Give commands for each of the following, using wildcards to express filenames with as few characters as possible. List all files that begin with section. List section1, section2, and section3 3 files only. List the intro file only. List section1, section3, ref1, and ref3 4 files only. Include the command in the submission document (#2-4). 6. File copy, move, and removal. Use one command to finish each step. You should not use cd command at all. Under your home directory, create a new text file using your campus email id as the file name. Create a copy of the file in the same directory using any name you like. Create a subdirectory backup. Move the original file to backup and rename it using your first name. Create a copy of the backup directory (and all file in it); name it backup2. Delete backup. Rename backup2 to backup3. List the files in the new directory. Take a screenshot (#2-5) that clearly shows the command you use and the result. 7. Link a) Go to your Documents directory; b) Create a file file1 with the text hello in it; c) Create a hard link named file2 linked to file1; d) Create a soft link named soft1 linked to file1; create another soft link named soft2 linked to file2. e) View information of the 4 files (what command should you use to produce some output same to the figure below) whats the difference of these 4 files? f) Are contents of the 4 files the same? What command do you use to verify that? g) Create a hard link file3 linked to soft1. h) Use a text editor (Nano or VIM) to edit soft2: change hello to hello, world. Now, what is the content in each of the 5 files? Are they the same? What if you change the text in any of these files? i) Rename file1 to change. Now, how many files can you still open and view the content? Use the same command you used in step e) to view file information. Whats the change? j) Use a text editor to edit file3: type Linux and save. Now what will happen? Which files share the same content? Why? k) List all files you have now (use the -l option). Take a screenshot (#2-6) of the command and the result. Include the finished table in the submission (#2-7). 8. Review questions: a) How can you create a file named -i? Which techniques do not work, and why do they not work? How can you remove the file named -i?

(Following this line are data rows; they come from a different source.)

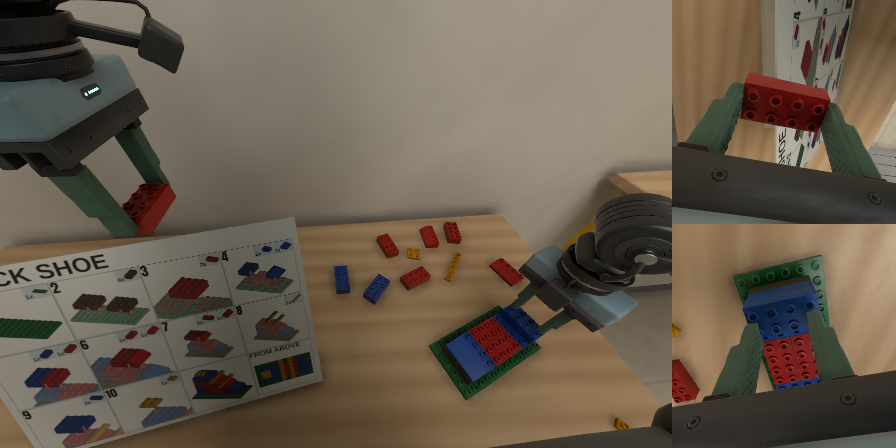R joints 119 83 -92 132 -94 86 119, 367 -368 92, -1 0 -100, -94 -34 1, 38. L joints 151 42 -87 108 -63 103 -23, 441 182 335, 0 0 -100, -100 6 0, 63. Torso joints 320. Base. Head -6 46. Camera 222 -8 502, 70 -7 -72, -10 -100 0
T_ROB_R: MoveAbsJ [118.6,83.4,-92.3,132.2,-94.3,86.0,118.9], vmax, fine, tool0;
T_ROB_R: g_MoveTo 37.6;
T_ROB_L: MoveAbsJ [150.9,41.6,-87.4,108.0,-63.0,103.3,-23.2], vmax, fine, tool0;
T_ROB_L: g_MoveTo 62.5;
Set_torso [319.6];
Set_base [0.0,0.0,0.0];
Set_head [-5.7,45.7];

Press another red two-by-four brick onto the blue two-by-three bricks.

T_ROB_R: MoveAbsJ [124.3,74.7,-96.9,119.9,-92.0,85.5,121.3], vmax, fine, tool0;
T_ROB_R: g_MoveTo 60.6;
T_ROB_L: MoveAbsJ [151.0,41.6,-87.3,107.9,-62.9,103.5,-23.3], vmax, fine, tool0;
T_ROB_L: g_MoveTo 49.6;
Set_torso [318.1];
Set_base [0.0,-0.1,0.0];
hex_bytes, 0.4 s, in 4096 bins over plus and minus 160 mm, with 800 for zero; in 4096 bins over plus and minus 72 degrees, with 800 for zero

b) Explain the following error message. Which filenames would a subsequent ls display? $ ls abc abd abe abf abg abh $ rm abc ab* rm: cannot remove 'abc': No such file or directory c) Explain the error messages displayed in the following sequence of commands: $ ls -l total 1 drwxrwxr-x 2 max pubs 1024 2010-03-02 17:57 dirt $ ls dirt $ rmdir dirt rmdir: dirtmp: Directory not empty $ rm dirt/* rm: No match. d) Directory permission i. Make sure you are NOT the root user for this exercise. Why? ii. Create a new directory. What is the default permission for this directory? iii. Create a new file in the new directory. What is the default permission for this file? iv. Set the directory permission to 400. What does it mean? v. Set the directory permission to 100. What does it mean? vi. Set the directory permission to 200. What does it mean? e) How to set permissions for the following scenarios? i. You can modify a file but cannot delete it. ii. You can see the files names (directory content) but you cannot read their contents or modify them.